Factor Charitable Gift Annuities Into Estate Planning For Clients
By Stuart L. Dollar
Your client Abigail feels like she has exhausted her alternatives. She is 70 years old and wants her children to receive the value of her $250,000 securities portfolio when she dies. But she has a large estate, and her bequest could trigger estate taxes.
She does not want to sell the portfolio and distribute the cash. That is because of the capital gains taxes she would have to pay (she acquired the portfolio years ago for only $25,000).
Abigail also wants to leave something to charity, but not at the expense of her children. What can she do?

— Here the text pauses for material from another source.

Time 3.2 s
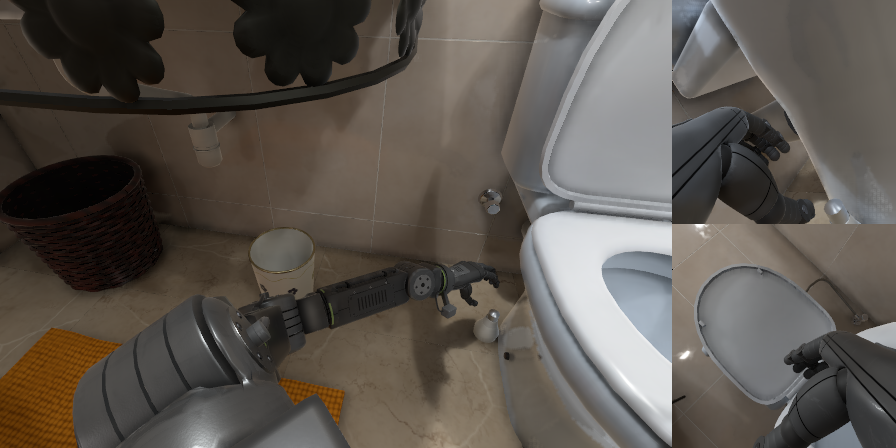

How about a charitable gift annuity combined with life insurance purchased by an irrevocable wealth replacement trust? Heres how it works:
Abigail donates her securities portfolio to charity. The charity sells the portfolio, and starts paying Abigail an $18,000 annual life income. (This is based on rates published by American Council on Gift Annuities, as of Jan. 6, 2003. All calculated figures are rounded.)
Over Abigails remaining life expectancy of 16 years, each payment carries some income tax advantages. She gets:
$1,100 tax-free return of principal.
$10,000 taxed as long-term capital gains.
$6,900 taxed as ordinary income (if Abigail lives beyond her life expectancy, payments will be 100% ordinary income).